La relazione si conclude così: “Fiero del dovere compiuto oltre i limiti del realizzabile è mio orgoglio di Comandante segnalare questi prodi che s’imposero al rispetto del nemico, alla considerazione dei superiori ed alla gratitudine della madre Patria – dalla prigionia in Kenya, giugno 1941 – XIV – il Maggiore Comandante del Gruppo VIII Dubat (Mario di Castri)”
Alla relazione è allegata la tabella delle perdite, redatta successivamente e datata 6 maggio 1948:
- morti: ufficiali 2, graduati 5, dubat 76
- feriti: dubat 154
Le perdite ammontarono pertanto al 34%, cifra altissima anche se inferiore a quella citata nel libro.

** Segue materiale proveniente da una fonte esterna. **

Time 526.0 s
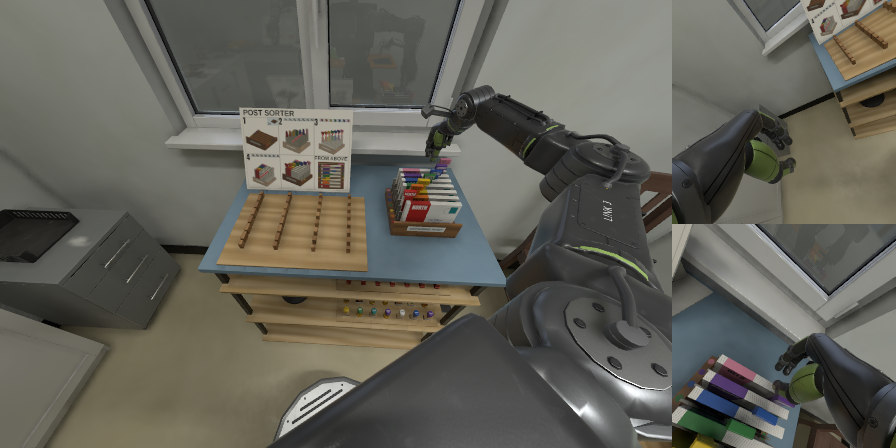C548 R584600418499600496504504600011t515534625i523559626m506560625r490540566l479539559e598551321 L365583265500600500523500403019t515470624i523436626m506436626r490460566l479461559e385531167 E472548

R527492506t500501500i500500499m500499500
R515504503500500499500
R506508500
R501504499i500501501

Non so se vi sia qualcuno ancora in vita, temo di no, il più giovane dovrebbe ormai essere fra i novantacinque ed i cento anni di età: essendo nato nel 1947, ho avuto modo di conoscerne alcuni, con cui mio padre aveva continuato a vedersi, so che con altri aveva continuato comunque un rapporto epistolare. Ne ricordo alcuni:
- Mario Gulizia, che riprese la sua attività di medico in Liguria e morì circa un anno dopo mio padre
- Ignazio Albanese, poi colonnello, che restò in stretto rapporto con mio padre: negli ultimi anni di attività si occupò del reimpatrio delle salme dei soldati italiani
- l’allora maggiore Fossataro, credo si chiamasse Gennaro, che ricordo come persona estremamente brillante
- il tenente Russo, poi colonnello, che ricordo appena
Allo stesso modo, credo che non vi siano più dubat in vita; nel 2002, quando Domenico Quirico ha scritto “Lo Squadrome bianco” vi erano ancora circa 1600 ascari eritrei ancora in vita, tuttavia si trattavadi ottantenni ed ormai saranno anch’essi in massima parte morti.